Oct 8, 2012
Listen To Me
10/08/2012
— cori
Let's just say that we have had a few listening issues going on in this house betwixt the adults and the children. And let's just say that the adults keep sighing in exasperation because none of their bag of tricks have worked thus far when enticing the young ones to listen. And let's continue saying that the adults were dangling at the end of their collective rope and were ready to institute the "Yell and Intimidate" routine with the children so at least they would listen out of fear if nothing else.
It's not like our kids are doing the opposite of what we say. And it's not like they spitefully go out of their way to not listen. Oh contraire. Upon meeting any one of my offspring, you may be thinking, "What in the world is that woman complaining about? Those kids are just great." But then you wouldn't have had the pleasure of spending 24 hours with them. All. Alone.
See, our little listening demon comes in the form of "Oh...sorry, Mom, I just forgot." On everything! Homework. Chores. The last thing I asked them to do. I just don't buy the "I forgot" excuse for one second. I do, however, buy the "I'm Tuning You Out" excuse. On the outside I'm getting, "oh ya, sure Mom" and "okay, I'll do that" only to appease me. They know that I, too, have the worst short term memory and they're counting on that to kick in before they go and do the dreaded chore and activity I've asked of them. But on the inside they're busy thinking of birds, basketballs, books and buddys.
No more. Chuck and I decided to once and for all time, emphasize the importance of listening. It came in the form of a little game. We ditched our "Intimation" tactics and opted for "heaping on the guilt" instead. Just joking. No, we opted to teach them a lesson they'll not soon forget.
Chuck and I completely rearranged our family room, moving furniture all about. We placed random obstacles all around the floor. We placed props in certain places that they would have to lift or move upon our direction. We were giddy with excitement. We told the kids to lock themselves and the dog in a room while we were formulating our genius plan (surprisingly they listened to that directive).
And then we blindfolded them. We took one kid at a time out of the room. We gave them three instructions: 1. You must ONLY listen to MY voice (whichever parent was giving the instruction), 2. You must keep your hands glued to your side, and 3. You may not reach your foot out in front of you to feel around, walk as normal. Then we brought them downstairs into our new domain.

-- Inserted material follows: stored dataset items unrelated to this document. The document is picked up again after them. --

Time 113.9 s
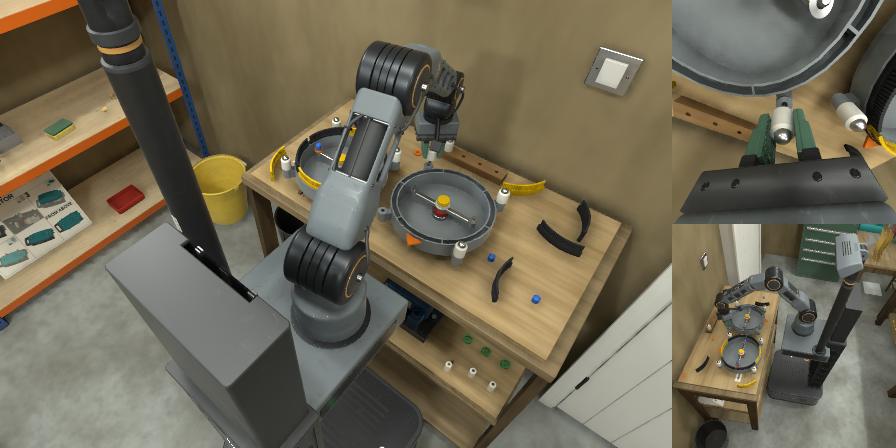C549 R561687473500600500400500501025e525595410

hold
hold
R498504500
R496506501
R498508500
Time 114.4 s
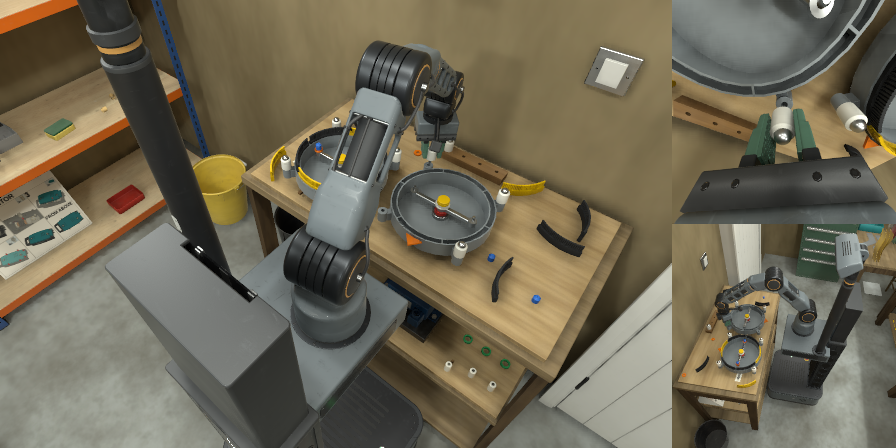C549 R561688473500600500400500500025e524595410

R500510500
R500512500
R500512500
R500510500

If I was the one giving the directions to the blindfolded child, then Chuck was the one standing uncomfortingly close to them and whispering into their ear the opposite of what I was saying. He kept contradicting my directions. It was almost impossible for me not to laugh. I kept getting ruffled and messed up. I had to remain focused so I could give the kids sound advice about how to navigate the obstacle course. I don't know who had to concentrate harder, me or the kids. You could tell there were a few times when they hesitated, like when Chuck told them to watch out, if they took one more step they'd fall down the stairs and I 'm telling them at the same time to take 4 steps. Or like the time we told them to pick up the bowl and put it over their head and then dump it over. It was only filled with cotton balls, but they didn't know that.
After we worked our magic on Chloe, my ever perceptive child said immediately upon removing her blindfold, "I know what you were doing...you were like God, Mom (since I was the one directing her) and Dad was like the devil and I had to work extra hard to only listen to you." Well...yes, that too dear. But we were hoping you would see the importance of listening to us even and especially when you're distracted. Everything we tell you is out of love and for your good. Sometimes it is extra hard to listen, but when you do, you know it will go well with you. I think they learned more about listening to God than to us, to be honest. But apparently, that was the bigger lesson we were supposed to be teaching them.
The kids thanked us over and over the rest of the day for such a fun activity that we reverted to only out of desperation. Goes to show that when you hit rock bottom, the only way to go from there is up. I think we're on our way up in the listening department now.
*I'd like to thank the book "Creative Correction" for the inspiration for the obstacle course.